La delincuencia, común o sistemática (la del crimen organizado) hacen ver mal a cualquier gobierno, no sólo por el impacto psicológico que tiene la delincuencia en las personas (la incertidumbre sobre la integridad física y patrimonial es el mayor terror del individuo liberal), sino porque, pese a los cambio en la vocación que ha tenido el Estado moderno a lo largo de su historia (a veces de bienestar, a veces de malestar, a veces redistribuye, a veces concentra bienes públicos), la única obligación que nunca ha estado a discusión, es la de proporcionar seguridad. Por eso, cuando se despoja al Estado y al soberano de todos los atributos, el de garantizar la vida de los ciudadanos (o súbditos, en los autocráticos) es el único del que no puede desentenderse, si quiere seguir existiendo como entidad política.

Por lo antes expuesto, aunque es más traumática la delincuencia tradicional (la de los homicidas, defraudadores, secuestradores, etcétera), es más humillante, para el Estado, la que toma el rostro de justicia privada. Los vigilantes en todas sus facetas, desde las autodefensas hasta Batman, son peligrosísimos para la pretensión de legitimidad de la autoridad política, porque básicamente insinúan que un particular (o varios) pueden suplirla, sin que pase mayor cosa, y además de manera más eficiente, sin tanta burocracia, tribunales, debido proceso ni todo eso que “retarda” la procuración y administración de justicia.

Así, cuando un grupo criminal no se dedica sólo a ser depredador de personas y bienes, sino que establece un orden paralelo, que recauda impuestos (derecho de piso), proporciona seguridad (protege a quien le paga) y administra justicia (ejecuta a quien no se alinea), estamos hablando de algo mucho más grave que de incidencia delictiva a secas. Es, en los hechos, un bosquejo de Estado dentro de otro Estado.

Las mantas que un grupo de narcotraficantes colgaron en varias plazas del país prohibiendo la venta de fentanilo, y haciendo las veces de una declaración de principios y desplegado de comunicación social, son dignas de un estudio sociológico profundo. Hablan de que fieles a “sus principios”, y por la epidemia que está poniendo en peligro vidas en Estados Unidos y México, ellos se unen a los esfuerzos del gobierno para acabar con la venta y comercialización de la droga letal. Sin broma, podría ser el desplegado de cualquier fiscalía o corporación de seguridad. Trascendió que ya desaparecieron algunas personas que seguían produciendo fentanilo, y no se presentó ninguna denuncia de secuestro.
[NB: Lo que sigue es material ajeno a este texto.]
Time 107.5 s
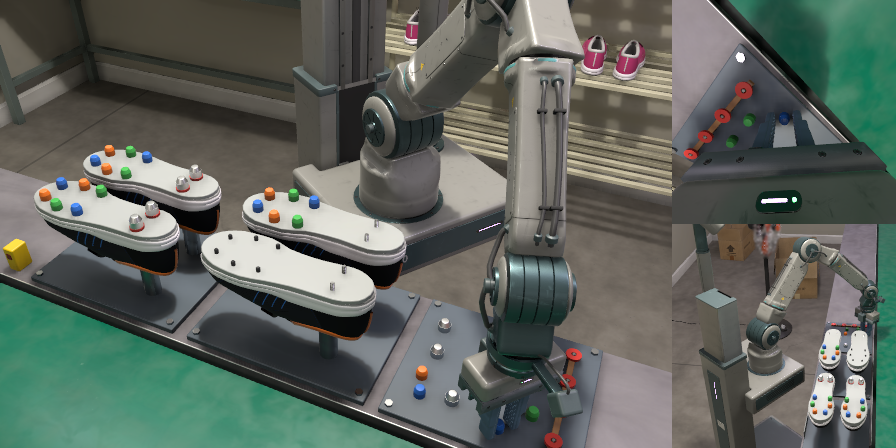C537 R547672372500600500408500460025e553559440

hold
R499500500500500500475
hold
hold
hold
La prohibición de los cárteles del fentanilo obedece a su propia supervivencia, en todos los debates ya es común que los republicanos pidan atacarlos como agentes terroristas. Ahora la producción, venta y distribución de fentanilo será usado como ya lo ha sido para acusar a los cárteles rivales de producirlo. Si bien es cierto la cultura dentro de las organizaciones criminales es variada y los últimos años se mezclan motivaciones económicas con otras, comunitarias o hasta religiosas y la pulverización del mercado ha hecho que algunos sicarios se hayan convertido en empresarios de la droga mezclando incentivos y ejerciendo violencia gratuita, no debe perderse de vista que, al final, el narcotráfico es un negocio, no un movimiento político. Eso sirve para ordenar el análisis y discriminar mucha de la basura discursiva y mediática.

Así, los cárteles consolidados tienen al menos dos razones para combatir el fentanilo, y las dos son empresariales: al volverse potenciales terroristas para EU, se vuelven otro tipo de blanco, uno que no es capturable sino asesinable y sin proceso alguno, ya no la DEA sino el ejército norteamericano comienza a buscarlos vía satélite y a distancia de misil. Es otra cosa, otro juego completamente. Y eso representa un aumento en los costos de todo; por otra parte, el fentanilo, como lo fue el crack en su momento, mata demasiado rápido a los consumidores, fagocitando su propio mercado. No es sostenible a largo plazo, por lo que los cárteles más establecidos ven esta droga como un peligro para la propia sustentabilidad del negocio. No todos los asuntos complejos se dilucidan identificando incentivos de las partes involucradas, pero alguno sí. Este es uno.